The river and lakes flows are modeled mathematically by shallow water equations that are depth-averaged Reynolds Averaged Navier-Stokes equations under Boussinesq approximation. The temperature stratification dynamics influence the water quality and mixing characteristics. It is mainly due to the atmospheric conditions including air temperature, wind velocity, and radiative forcing. The experimental observations are commonly taken along vertical scales and are not sufficient to estimate small turbulence effects of temperature variations induced characteristics of shallow flows. Wind shear stress over the water surface influence flow patterns, heat fluxes and thermodynamics of water bodies as well. Hence it is crucial to couple temperature gradients with shallow water model to estimate the atmospheric effects on flow patterns. The Ripa system has been introduced to study ocean currents as a variant of shallow water equations with addition of temperature variations within the flow. Ripa model is a hyperbolic system of partial differential equations because all the eigenvalues of the system’s Jacobian matrix are real and distinct. The time steps of a numerical scheme are estimated with the eigenvalues of the system.
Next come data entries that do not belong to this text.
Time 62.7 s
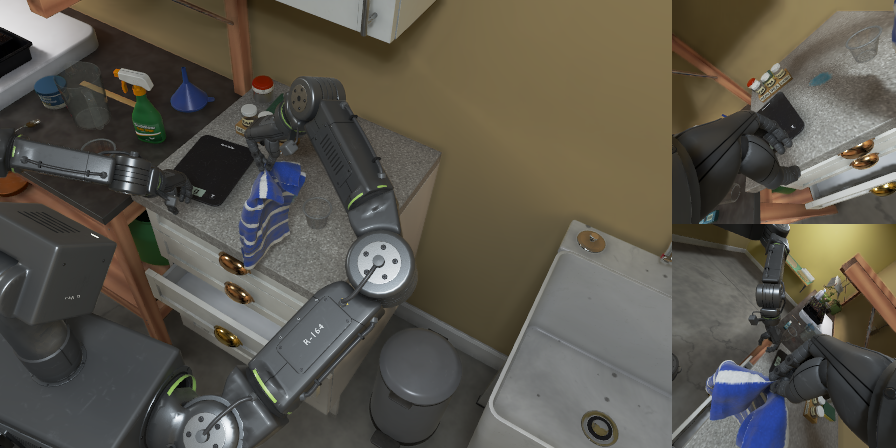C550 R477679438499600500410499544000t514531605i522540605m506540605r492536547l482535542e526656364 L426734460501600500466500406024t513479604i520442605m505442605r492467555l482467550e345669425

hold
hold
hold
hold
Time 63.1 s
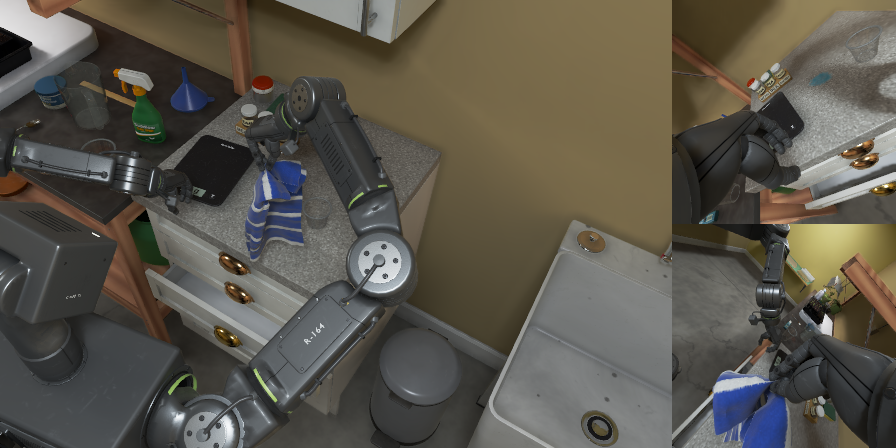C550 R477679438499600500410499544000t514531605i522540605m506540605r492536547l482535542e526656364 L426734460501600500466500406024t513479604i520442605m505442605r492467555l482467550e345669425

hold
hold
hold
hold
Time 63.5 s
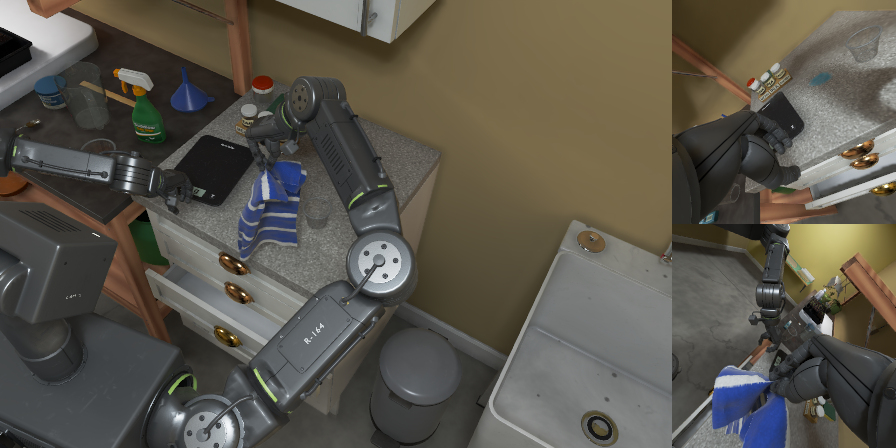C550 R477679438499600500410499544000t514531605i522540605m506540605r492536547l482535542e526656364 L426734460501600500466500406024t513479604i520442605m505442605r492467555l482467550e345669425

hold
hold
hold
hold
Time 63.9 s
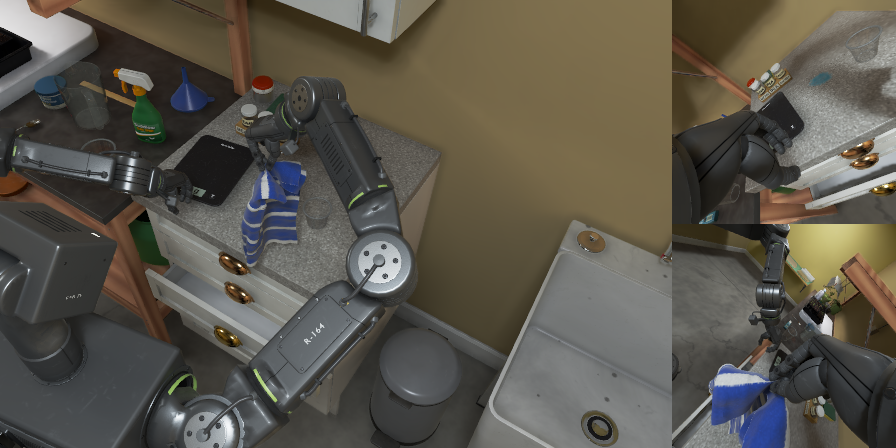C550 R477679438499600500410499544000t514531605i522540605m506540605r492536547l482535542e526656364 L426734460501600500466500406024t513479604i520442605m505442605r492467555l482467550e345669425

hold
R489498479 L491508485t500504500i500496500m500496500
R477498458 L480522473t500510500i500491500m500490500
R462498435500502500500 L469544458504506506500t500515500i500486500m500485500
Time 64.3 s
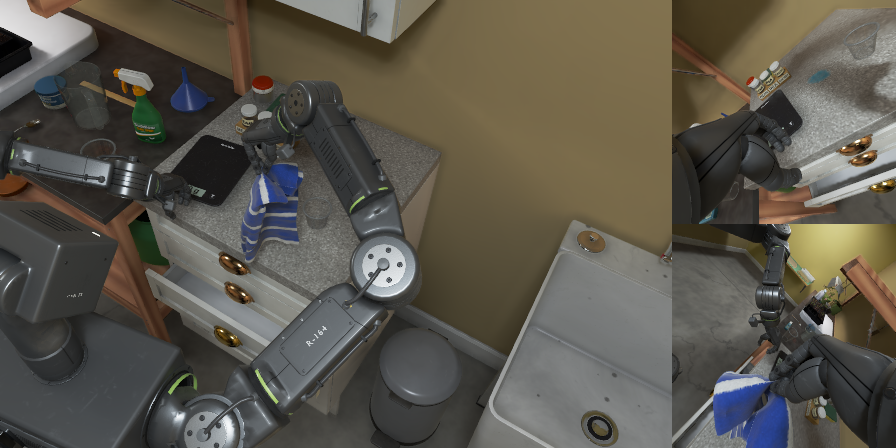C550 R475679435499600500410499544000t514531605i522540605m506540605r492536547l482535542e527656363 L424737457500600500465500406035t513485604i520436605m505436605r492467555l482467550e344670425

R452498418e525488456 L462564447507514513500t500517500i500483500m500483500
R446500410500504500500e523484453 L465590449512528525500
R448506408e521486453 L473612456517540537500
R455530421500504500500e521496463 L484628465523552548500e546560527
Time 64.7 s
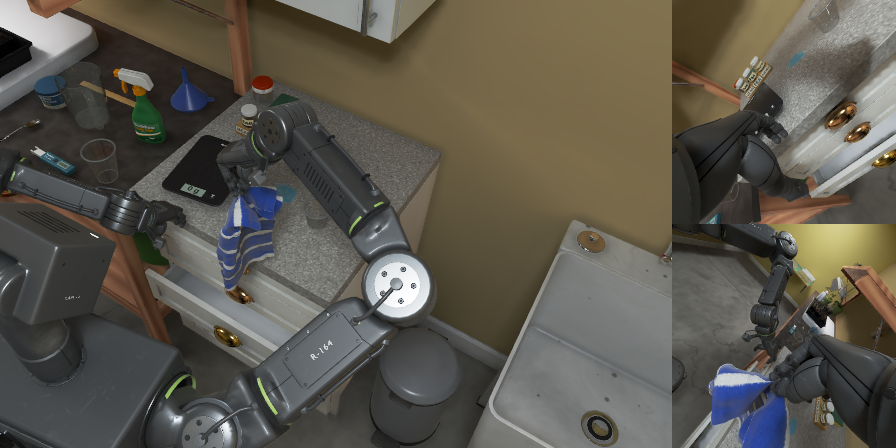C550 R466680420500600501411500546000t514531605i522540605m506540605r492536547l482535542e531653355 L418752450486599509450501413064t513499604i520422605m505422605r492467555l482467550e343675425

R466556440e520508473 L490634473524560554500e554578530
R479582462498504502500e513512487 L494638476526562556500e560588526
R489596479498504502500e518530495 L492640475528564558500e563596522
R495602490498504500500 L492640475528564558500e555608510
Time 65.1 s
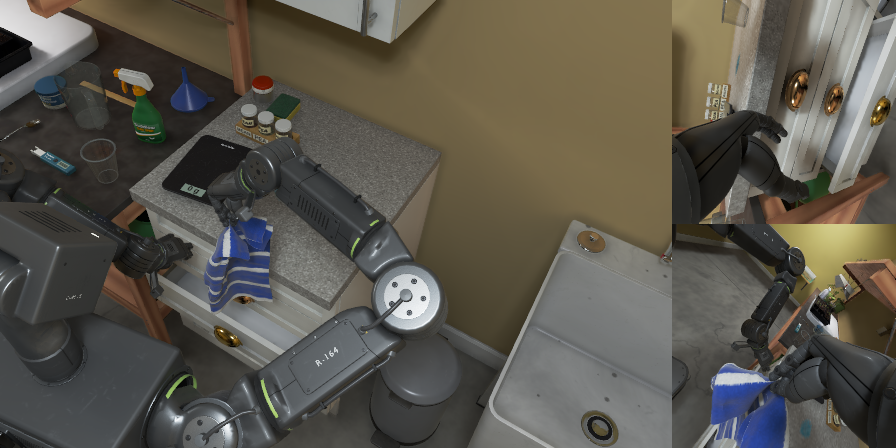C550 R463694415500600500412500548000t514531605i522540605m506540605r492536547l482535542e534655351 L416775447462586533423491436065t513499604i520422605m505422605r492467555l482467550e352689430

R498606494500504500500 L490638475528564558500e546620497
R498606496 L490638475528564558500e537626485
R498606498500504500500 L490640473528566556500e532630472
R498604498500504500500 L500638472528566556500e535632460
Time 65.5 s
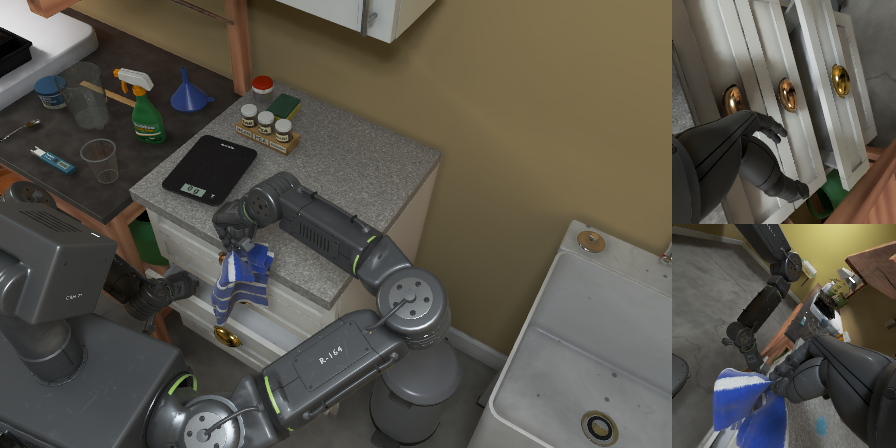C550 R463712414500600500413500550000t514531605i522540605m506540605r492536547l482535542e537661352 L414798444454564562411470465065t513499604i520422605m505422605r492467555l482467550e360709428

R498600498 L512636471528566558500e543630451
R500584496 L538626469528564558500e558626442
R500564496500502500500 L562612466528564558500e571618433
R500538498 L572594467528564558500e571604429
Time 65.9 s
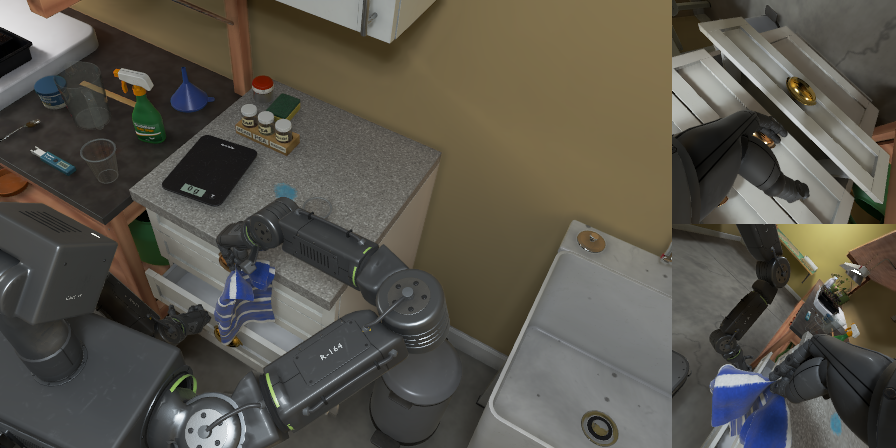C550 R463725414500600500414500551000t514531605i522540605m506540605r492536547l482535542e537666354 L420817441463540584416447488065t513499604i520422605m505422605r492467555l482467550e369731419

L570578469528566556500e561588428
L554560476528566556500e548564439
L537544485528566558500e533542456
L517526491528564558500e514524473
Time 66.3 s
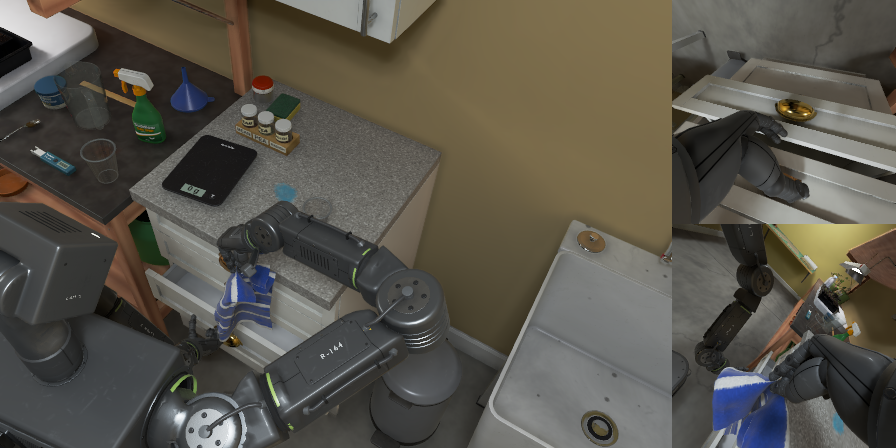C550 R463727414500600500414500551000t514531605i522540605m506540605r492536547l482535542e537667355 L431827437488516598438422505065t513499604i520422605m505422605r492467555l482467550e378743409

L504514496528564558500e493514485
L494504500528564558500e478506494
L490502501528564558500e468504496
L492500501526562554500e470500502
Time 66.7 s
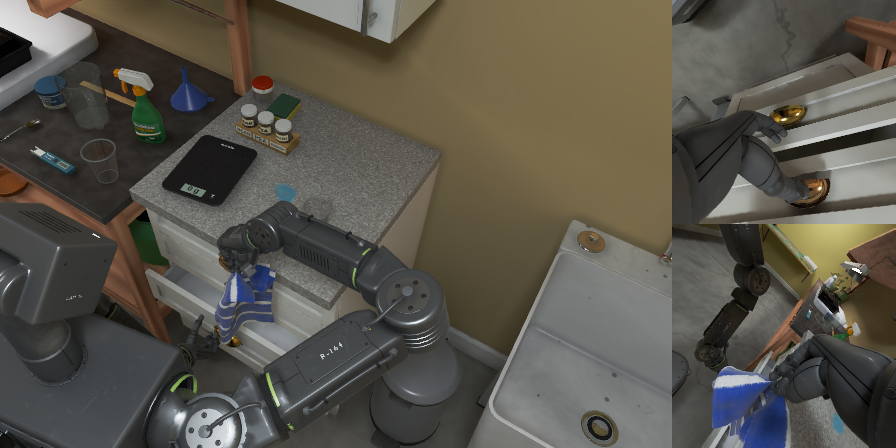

The solution to Riemann problem of the Ripa model is composed of shocks, contact and rarefaction waves. Solving Ripa model with Riemann initial data with the central schemes is difficult due to the eigen structure of the system.This works presents the comparison of four different finite difference schemes for the numerical solution of Riemann problem for Ripa model. These schemes include Lax-Friedrichs, Lax-Wendroff, MacCormack scheme and a higher order finite difference scheme with WENO method. The numerical flux functions in both dimensions are approximated according to these methods. The temporal accuracy is achieved by employing TVD Runge Kutta method. The numerical tests are presented to examine the accuracy and robustness of the applied methods. It is revealed that Lax-Freidrichs scheme produces results with oscillations while Lax-Wendroff and higher order difference scheme produce quite better results.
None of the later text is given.